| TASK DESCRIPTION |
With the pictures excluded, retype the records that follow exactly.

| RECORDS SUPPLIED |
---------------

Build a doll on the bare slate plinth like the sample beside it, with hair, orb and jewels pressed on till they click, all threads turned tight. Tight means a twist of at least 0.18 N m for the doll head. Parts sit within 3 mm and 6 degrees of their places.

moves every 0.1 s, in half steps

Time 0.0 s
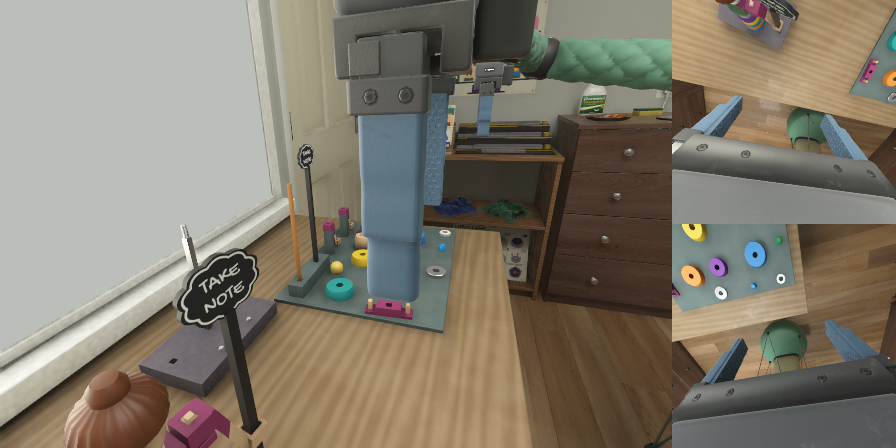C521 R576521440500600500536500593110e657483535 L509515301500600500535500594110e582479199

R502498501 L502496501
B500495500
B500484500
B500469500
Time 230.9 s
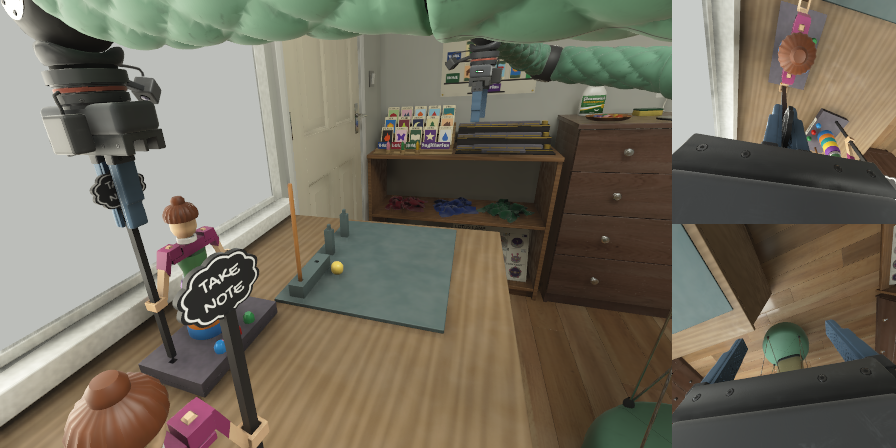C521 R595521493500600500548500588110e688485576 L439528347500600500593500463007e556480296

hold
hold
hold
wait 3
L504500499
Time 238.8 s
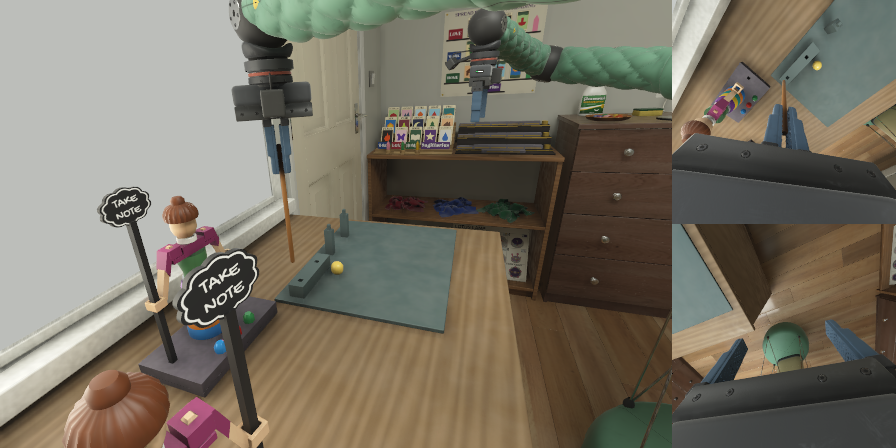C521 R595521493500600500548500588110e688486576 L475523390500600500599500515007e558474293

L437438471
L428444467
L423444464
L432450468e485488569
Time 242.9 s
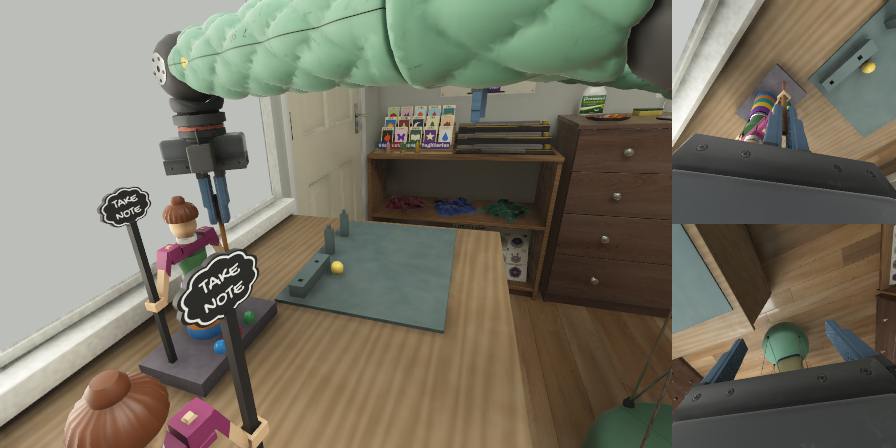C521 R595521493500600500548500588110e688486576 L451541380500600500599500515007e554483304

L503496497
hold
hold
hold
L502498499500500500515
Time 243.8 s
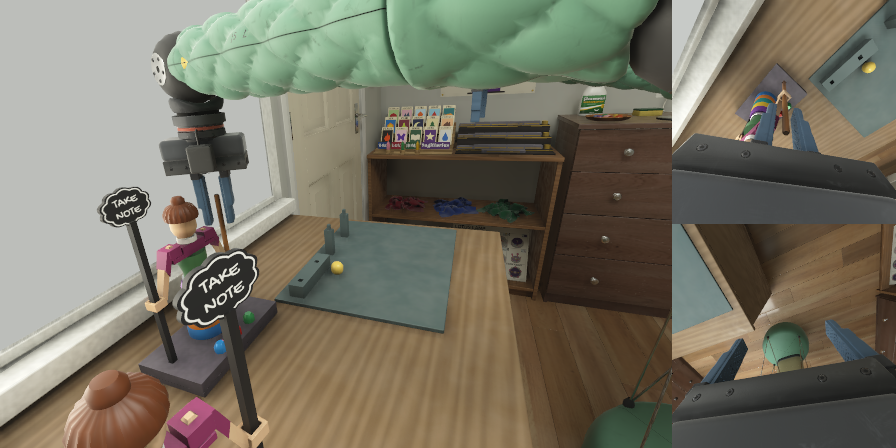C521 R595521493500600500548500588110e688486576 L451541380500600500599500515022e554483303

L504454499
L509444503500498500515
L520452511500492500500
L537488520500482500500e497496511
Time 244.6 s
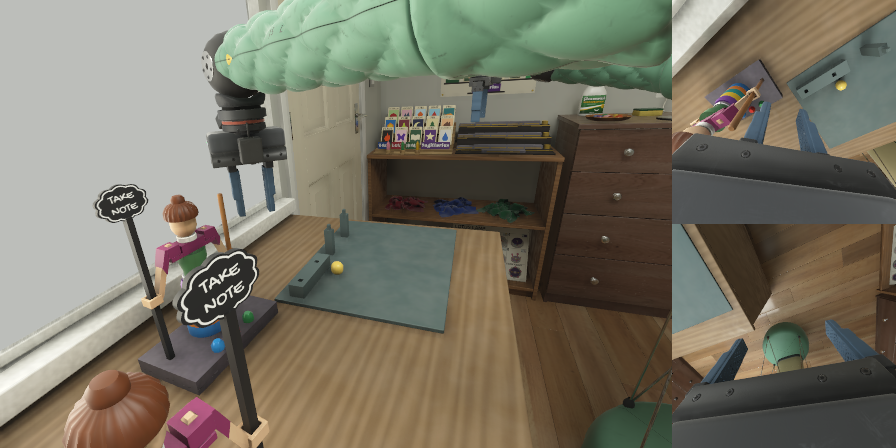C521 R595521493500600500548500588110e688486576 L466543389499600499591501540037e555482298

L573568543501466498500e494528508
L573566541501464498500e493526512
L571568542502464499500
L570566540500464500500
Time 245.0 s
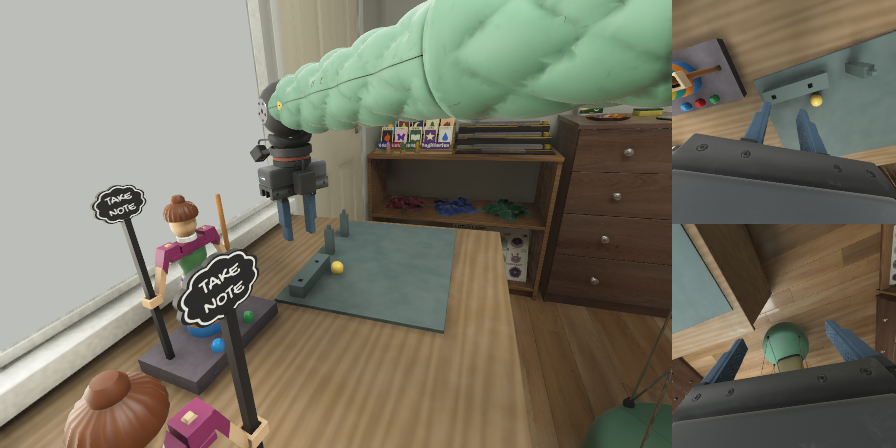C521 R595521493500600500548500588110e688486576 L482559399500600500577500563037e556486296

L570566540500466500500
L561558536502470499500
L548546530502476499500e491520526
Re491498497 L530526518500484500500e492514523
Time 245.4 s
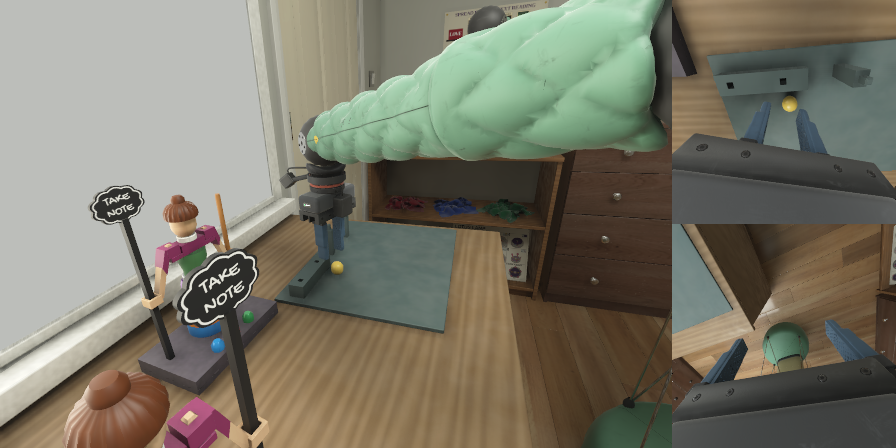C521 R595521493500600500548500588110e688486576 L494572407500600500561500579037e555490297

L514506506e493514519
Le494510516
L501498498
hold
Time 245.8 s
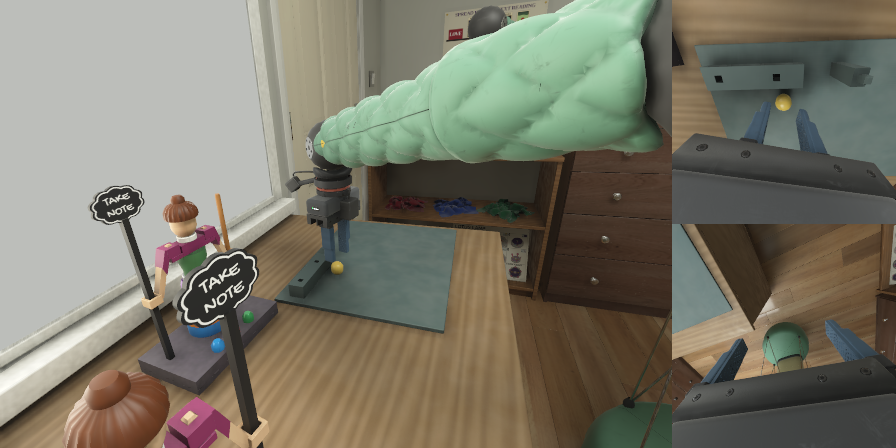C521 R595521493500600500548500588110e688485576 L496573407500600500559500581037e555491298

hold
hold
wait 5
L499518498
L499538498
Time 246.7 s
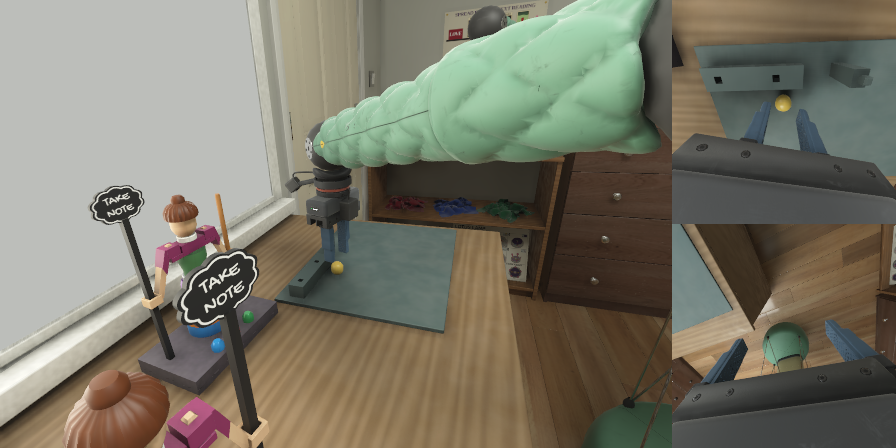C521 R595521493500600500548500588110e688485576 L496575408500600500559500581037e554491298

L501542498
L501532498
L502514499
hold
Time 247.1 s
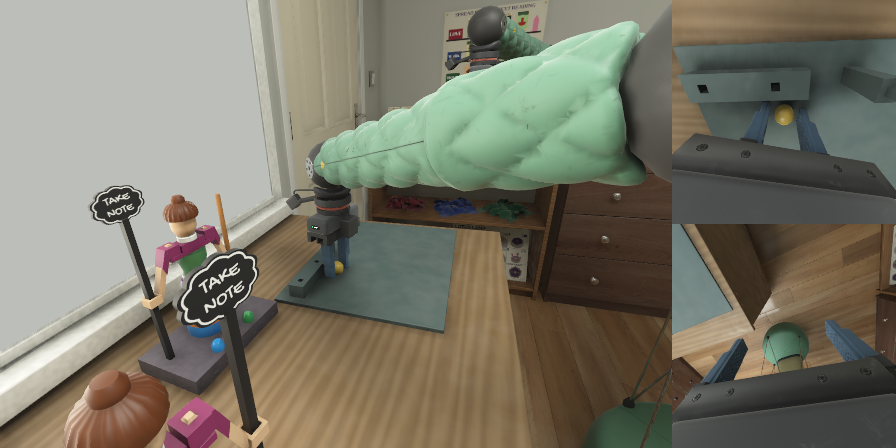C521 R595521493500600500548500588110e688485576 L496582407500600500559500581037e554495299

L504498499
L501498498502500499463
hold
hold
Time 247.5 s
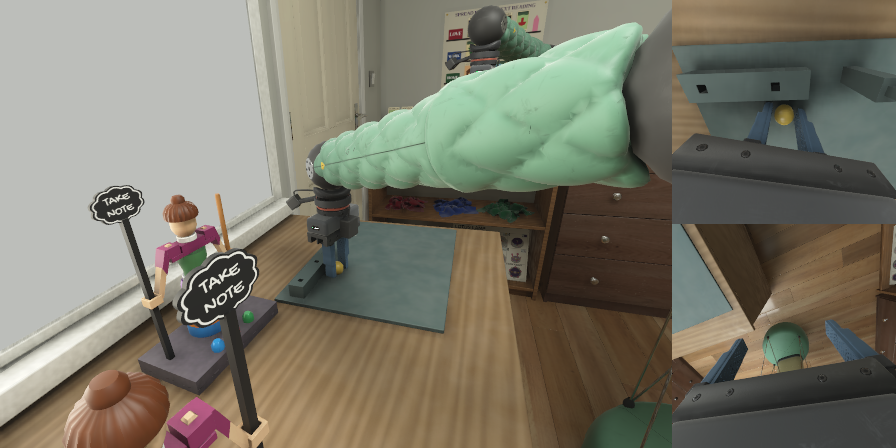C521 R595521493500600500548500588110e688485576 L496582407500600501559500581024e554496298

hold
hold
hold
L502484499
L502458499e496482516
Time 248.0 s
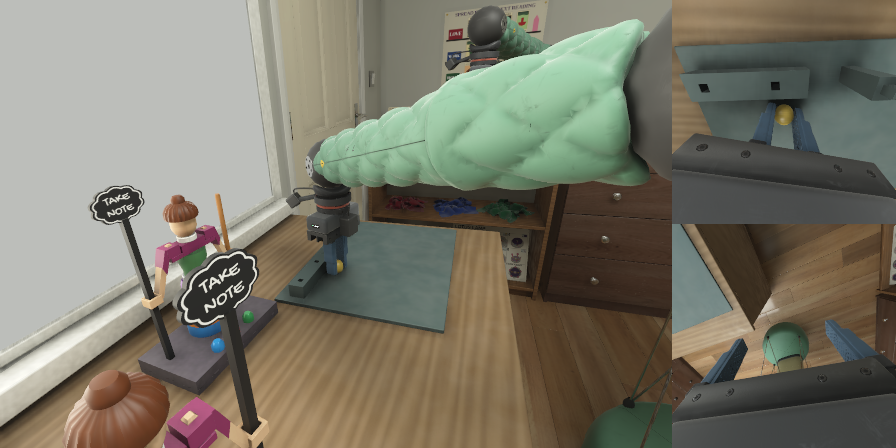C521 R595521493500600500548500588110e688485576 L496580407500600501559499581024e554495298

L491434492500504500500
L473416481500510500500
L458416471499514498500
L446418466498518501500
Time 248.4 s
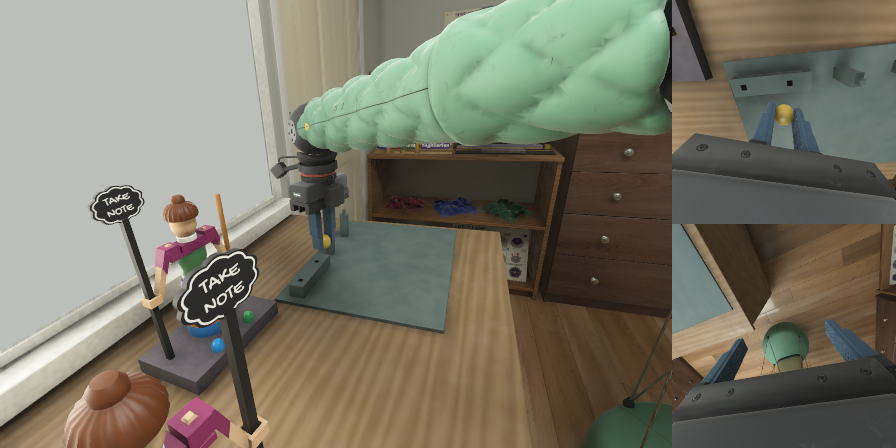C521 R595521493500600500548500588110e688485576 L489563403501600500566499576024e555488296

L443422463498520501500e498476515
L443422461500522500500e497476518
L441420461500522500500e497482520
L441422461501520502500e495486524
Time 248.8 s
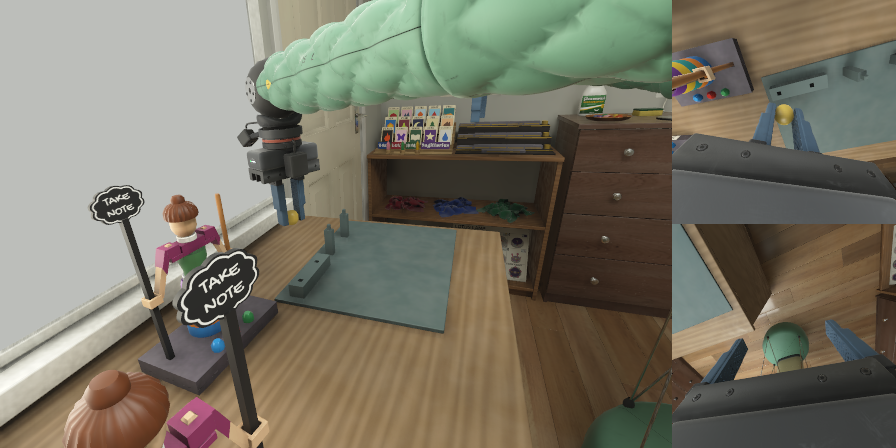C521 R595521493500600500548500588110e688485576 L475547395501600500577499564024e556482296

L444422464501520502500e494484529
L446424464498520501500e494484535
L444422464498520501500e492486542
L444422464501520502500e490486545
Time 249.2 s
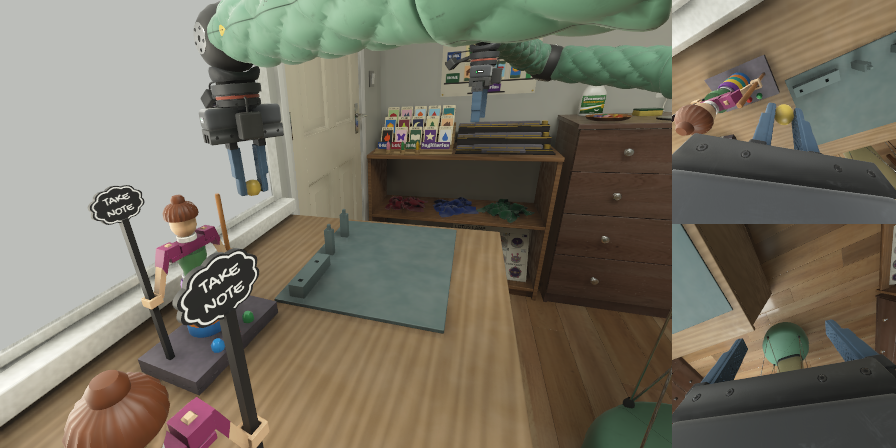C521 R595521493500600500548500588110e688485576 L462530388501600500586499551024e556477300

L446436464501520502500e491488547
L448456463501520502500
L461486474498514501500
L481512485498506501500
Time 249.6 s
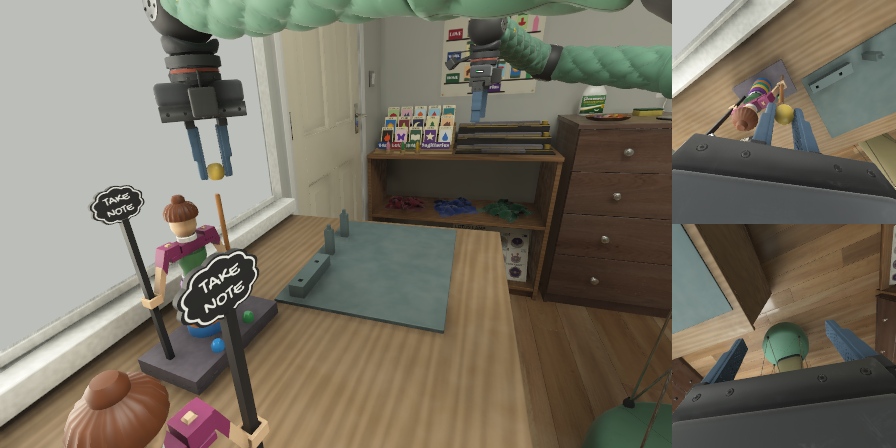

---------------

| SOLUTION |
Build a doll on the bare slate plinth like the sample beside it, with hair, orb and jewels pressed on till they click, all threads turned tight. Tight means a twist of at least 0.18 N m for the doll head. Parts sit within 3 mm and 6 degrees of their places.

moves every 0.1 s, in half steps

Time 0.0 s
C521 R576521440500600500536500593110e657483535 L509515301500600500535500594110e582479199

R502498501 L502496501
B500495500
B500484500
B500469500
Time 230.9 s
C521 R595521493500600500548500588110e688485576 L439528347500600500593500463007e556480296

hold
hold
hold
wait 3
L504500499
Time 238.8 s
C521 R595521493500600500548500588110e688486576 L475523390500600500599500515007e558474293

L437438471
L428444467
L423444464
L432450468e485488569
Time 242.9 s
C521 R595521493500600500548500588110e688486576 L451541380500600500599500515007e554483304

L503496497
hold
hold
hold
L502498499500500500515
Time 243.8 s
C521 R595521493500600500548500588110e688486576 L451541380500600500599500515022e554483303

L504454499
L509444503500498500515
L520452511500492500500
L537488520500482500500e497496511
Time 244.6 s
C521 R595521493500600500548500588110e688486576 L466543389499600499591501540037e555482298

L573568543501466498500e494528508
L573566541501464498500e493526512
L571568542502464499500
L570566540500464500500
Time 245.0 s
C521 R595521493500600500548500588110e688486576 L482559399500600500577500563037e556486296

L570566540500466500500
L561558536502470499500
L548546530502476499500e491520526
Re491498497 L530526518500484500500e492514523
Time 245.4 s
C521 R595521493500600500548500588110e688486576 L494572407500600500561500579037e555490297

L514506506e493514519
Le494510516
L501498498
hold
Time 245.8 s
C521 R595521493500600500548500588110e688485576 L496573407500600500559500581037e555491298

hold
hold
wait 5
L499518498
L499538498
Time 246.7 s
C521 R595521493500600500548500588110e688485576 L496575408500600500559500581037e554491298

L501542498
L501532498
L502514499
hold
Time 247.1 s
C521 R595521493500600500548500588110e688485576 L496582407500600500559500581037e554495299

L504498499
L501498498502500499463
hold
hold
Time 247.5 s
C521 R595521493500600500548500588110e688485576 L496582407500600501559500581024e554496298

hold
hold
hold
L502484499
L502458499e496482516
Time 248.0 s
C521 R595521493500600500548500588110e688485576 L496580407500600501559499581024e554495298

L491434492500504500500
L473416481500510500500
L458416471499514498500
L446418466498518501500
Time 248.4 s
C521 R595521493500600500548500588110e688485576 L489563403501600500566499576024e555488296

L443422463498520501500e498476515
L443422461500522500500e497476518
L441420461500522500500e497482520
L441422461501520502500e495486524
Time 248.8 s
C521 R595521493500600500548500588110e688485576 L475547395501600500577499564024e556482296

L444422464501520502500e494484529
L446424464498520501500e494484535
L444422464498520501500e492486542
L444422464501520502500e490486545
Time 249.2 s
C521 R595521493500600500548500588110e688485576 L462530388501600500586499551024e556477300

L446436464501520502500e491488547
L448456463501520502500
L461486474498514501500
L481512485498506501500
Time 249.6 s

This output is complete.